A good public speaker can hold an audience’s attention solo — but they do so by reading the vibe of the room and creating opportunities to get feedback from the audience, such as laughter, gasps, and applause. In an online setting, even the best solo speaker can’t tell how an invisible audience is reacting. So don’t make them give a talk by guesswork — give them some kind of audience! An experienced streamer can keep an eye on a parallel text chat channel, and science comedian Kasha Patel recruited a few audience members to provide a volunteer “laugh track” at a conference one of us attended, but the easiest thing to do is just not have solo talks. If you instead host conversations between two people, or small panels of three speakers and a moderator, then the fellow panelists can be each other’s audience proxy.
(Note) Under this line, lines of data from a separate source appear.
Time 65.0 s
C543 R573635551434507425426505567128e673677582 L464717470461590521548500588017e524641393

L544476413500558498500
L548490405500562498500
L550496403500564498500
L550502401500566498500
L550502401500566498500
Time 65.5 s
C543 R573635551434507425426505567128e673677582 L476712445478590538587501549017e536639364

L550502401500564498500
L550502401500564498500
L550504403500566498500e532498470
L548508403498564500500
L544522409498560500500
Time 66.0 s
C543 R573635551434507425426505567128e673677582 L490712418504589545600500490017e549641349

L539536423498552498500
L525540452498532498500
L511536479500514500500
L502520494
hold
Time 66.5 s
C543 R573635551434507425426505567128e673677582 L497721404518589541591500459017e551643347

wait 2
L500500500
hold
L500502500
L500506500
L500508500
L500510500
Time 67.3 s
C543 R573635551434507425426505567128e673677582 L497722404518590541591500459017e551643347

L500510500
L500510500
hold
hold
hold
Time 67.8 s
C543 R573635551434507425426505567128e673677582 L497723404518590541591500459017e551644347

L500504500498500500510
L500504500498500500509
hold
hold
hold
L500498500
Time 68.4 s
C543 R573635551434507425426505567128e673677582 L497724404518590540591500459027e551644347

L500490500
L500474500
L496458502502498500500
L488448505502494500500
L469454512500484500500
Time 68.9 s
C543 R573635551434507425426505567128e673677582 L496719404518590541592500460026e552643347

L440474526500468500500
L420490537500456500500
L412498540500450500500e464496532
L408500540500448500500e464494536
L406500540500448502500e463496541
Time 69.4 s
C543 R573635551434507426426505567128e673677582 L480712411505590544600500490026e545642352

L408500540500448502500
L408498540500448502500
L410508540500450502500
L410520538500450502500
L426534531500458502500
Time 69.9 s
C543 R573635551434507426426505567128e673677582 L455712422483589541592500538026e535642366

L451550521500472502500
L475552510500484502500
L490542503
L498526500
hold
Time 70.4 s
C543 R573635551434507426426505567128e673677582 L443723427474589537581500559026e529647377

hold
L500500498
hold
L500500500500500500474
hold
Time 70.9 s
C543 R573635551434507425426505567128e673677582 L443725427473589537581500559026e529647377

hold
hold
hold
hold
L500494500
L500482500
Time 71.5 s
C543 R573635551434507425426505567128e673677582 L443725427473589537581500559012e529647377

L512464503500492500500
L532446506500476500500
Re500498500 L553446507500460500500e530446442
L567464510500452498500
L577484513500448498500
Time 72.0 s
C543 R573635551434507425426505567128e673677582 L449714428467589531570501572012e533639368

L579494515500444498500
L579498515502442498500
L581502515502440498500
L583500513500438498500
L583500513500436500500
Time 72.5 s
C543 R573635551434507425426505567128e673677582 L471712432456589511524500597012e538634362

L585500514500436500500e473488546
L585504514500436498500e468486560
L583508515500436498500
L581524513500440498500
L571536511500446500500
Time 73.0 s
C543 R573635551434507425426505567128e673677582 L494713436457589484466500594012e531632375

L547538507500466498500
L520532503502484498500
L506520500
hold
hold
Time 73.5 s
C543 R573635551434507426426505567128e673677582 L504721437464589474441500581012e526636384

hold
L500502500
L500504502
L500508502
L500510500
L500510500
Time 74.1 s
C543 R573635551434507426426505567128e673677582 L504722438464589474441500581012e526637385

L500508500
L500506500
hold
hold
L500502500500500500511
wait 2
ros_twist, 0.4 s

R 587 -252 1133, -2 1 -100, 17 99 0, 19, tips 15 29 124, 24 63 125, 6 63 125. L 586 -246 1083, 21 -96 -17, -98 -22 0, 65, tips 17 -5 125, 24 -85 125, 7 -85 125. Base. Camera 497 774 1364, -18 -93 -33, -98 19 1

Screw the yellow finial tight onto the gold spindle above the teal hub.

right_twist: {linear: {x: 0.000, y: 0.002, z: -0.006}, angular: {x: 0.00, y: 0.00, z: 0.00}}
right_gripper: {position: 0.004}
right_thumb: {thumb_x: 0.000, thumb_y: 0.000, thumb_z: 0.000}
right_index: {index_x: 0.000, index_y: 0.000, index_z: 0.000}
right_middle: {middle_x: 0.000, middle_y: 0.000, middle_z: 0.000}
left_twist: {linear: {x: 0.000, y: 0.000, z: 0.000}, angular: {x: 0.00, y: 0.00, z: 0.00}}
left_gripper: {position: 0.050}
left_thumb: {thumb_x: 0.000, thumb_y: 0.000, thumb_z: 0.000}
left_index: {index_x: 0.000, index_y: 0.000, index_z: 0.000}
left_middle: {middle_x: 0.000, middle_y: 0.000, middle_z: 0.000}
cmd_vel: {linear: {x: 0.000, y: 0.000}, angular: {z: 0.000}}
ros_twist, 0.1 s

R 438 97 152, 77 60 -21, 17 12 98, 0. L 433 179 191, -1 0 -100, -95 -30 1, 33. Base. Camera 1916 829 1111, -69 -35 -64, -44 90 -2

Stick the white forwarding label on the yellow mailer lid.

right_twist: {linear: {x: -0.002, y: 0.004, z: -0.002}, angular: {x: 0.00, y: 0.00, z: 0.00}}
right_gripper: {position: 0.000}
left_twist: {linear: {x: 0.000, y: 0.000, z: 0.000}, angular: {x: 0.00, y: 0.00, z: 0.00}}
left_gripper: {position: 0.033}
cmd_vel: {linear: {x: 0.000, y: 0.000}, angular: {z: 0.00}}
Audience members also benefit from feeling like they’re part of a communal experience, which we accomplished by livestreaming the talks within Gather and having people watch them while connected to participants at their table via video, audio, and text chat.

Designate roles for attendees.
Many people find it easier to interact with others if they have some kind of existing role, pretext, or shared knowledge to go into the interaction with. In addition to giving people programming roles by being on panels or presenting posters, we also encouraged attendees to organize meetups on the final day, and designated official conference volunteers to greet people at the entry point of the virtual space on the first day and be a first line of contact for basic questions (which they could surface up to the organizing committee as needed). It was more welcoming to attendees to have someone greet them as they entered on the first day, and the volunteers bonded with each other by meeting at the orientation on the day before.

In future, we’d also consider some sort of day-before small group mixer for attendees with an activity to help them meet a few people, such as attendee bingo/a trivia night/small group tours of the conference space with the volunteers as facilitators, analogous to a pre-conference dinner.

Give people some control over the event.
The entire fourth day of our conference was designated as “Meetup Day,” with less formal programming suggested and run by participants on a schedule that we provided and encouraged participants to add to throughout the conference. Meetups included continuations of some conference sessions as well as casual chats about lingcomm on particular platforms, a discussion of possibilities for the next iteration of the conference, and some purely social gatherings for games and crafting. Not everyone attended programming on this day, but at least a third of active participants from previous days did, and many of them commented on it favorably. In addition to helping continue conversations and community-building more generally, Meetup Day provided a gentler re-entry into regular life from the more intense conference experience of the previous three days.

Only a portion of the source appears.